By opposing existing socialist states with the intention of upholding “nonviolence” and “anti-authoritarianism,” colonial leftists reinforce the continued violence and oppression from the capitalist class. Socialist states are the only examples of large and sustainable post-capitalist societies, and attacking them only does harm to the socialist cause; when socialists say that these states “aren’t real socialism,” they grant a big arguing point to the reactionaries who like to claim that socialism always fails.
As the Palestinian militant Leila Khaled has written about the self-detrimental beliefs that characterize many leftists in colonial countries:
Some seemed to have read the historic political literature of the left, but most regarded the Marxist-Leninist leaders disdainfully…Though we were impressed by their moral integrity and personal dedication, we felt their ideology and strategy had little to do with the making of revolution. What astonished us most about this group was that they were opposed to nationalism, a doctrine we hold dearly as a colonised and dissipated people.

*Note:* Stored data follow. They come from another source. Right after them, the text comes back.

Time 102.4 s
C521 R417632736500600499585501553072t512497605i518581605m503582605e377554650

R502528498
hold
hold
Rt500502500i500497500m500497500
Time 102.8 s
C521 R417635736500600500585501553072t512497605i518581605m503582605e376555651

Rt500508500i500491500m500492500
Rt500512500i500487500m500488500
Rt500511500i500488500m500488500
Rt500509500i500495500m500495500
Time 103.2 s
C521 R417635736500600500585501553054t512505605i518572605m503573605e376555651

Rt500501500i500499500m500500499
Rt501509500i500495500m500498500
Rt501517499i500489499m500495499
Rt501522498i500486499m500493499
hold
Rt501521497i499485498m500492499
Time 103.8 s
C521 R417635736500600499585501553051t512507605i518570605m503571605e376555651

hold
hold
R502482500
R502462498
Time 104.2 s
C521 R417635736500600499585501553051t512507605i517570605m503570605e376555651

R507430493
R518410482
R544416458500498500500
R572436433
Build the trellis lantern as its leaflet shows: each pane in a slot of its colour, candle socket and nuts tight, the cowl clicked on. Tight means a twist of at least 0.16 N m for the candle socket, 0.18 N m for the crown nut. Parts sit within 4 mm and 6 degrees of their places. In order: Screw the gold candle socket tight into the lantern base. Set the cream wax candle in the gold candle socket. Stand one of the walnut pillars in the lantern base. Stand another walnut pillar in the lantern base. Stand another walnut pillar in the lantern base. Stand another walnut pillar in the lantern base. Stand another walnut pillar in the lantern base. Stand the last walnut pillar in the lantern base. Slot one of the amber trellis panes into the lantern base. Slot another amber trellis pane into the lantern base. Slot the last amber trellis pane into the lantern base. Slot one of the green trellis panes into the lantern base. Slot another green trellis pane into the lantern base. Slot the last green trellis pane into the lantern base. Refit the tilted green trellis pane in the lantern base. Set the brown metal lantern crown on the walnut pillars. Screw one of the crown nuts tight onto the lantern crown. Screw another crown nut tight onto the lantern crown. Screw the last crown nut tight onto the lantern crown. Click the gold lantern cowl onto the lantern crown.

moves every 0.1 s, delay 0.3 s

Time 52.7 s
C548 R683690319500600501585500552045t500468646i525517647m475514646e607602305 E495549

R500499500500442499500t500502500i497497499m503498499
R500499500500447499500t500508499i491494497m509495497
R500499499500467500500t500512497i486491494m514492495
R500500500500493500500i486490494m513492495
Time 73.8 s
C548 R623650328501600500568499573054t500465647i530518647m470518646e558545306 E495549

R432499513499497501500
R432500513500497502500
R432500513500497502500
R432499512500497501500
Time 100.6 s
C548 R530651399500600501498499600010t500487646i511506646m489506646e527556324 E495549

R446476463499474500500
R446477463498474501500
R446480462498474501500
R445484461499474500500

The American left must do away with these kinds of sentiments. The fight for socialism in America must be infused with solidarity with all existing socialist states, and with awareness of the fact that military action and nationhood is what’s made the movements behind these states successful. This specifically will require American leftists to become willing to build a socialist worker’s state, to become armed to defend this state from the inevitable capitalist attacks, and to support national cooperation with China, Cuba, and the DPRK.
I realize the cause for socialist revolution in the United States is an especially difficult task, since it’s a colonialist country that’s mired in reactionary sentiments like the ones I’ve mentioned. But if socialism wins in this country, it will be the greatest gain yet in the project to transition the world to communism. Because with the productive forces that the country has, a socialist America would be an immensely powerful tool for fomenting socialist revolutions throughout the rest of the world.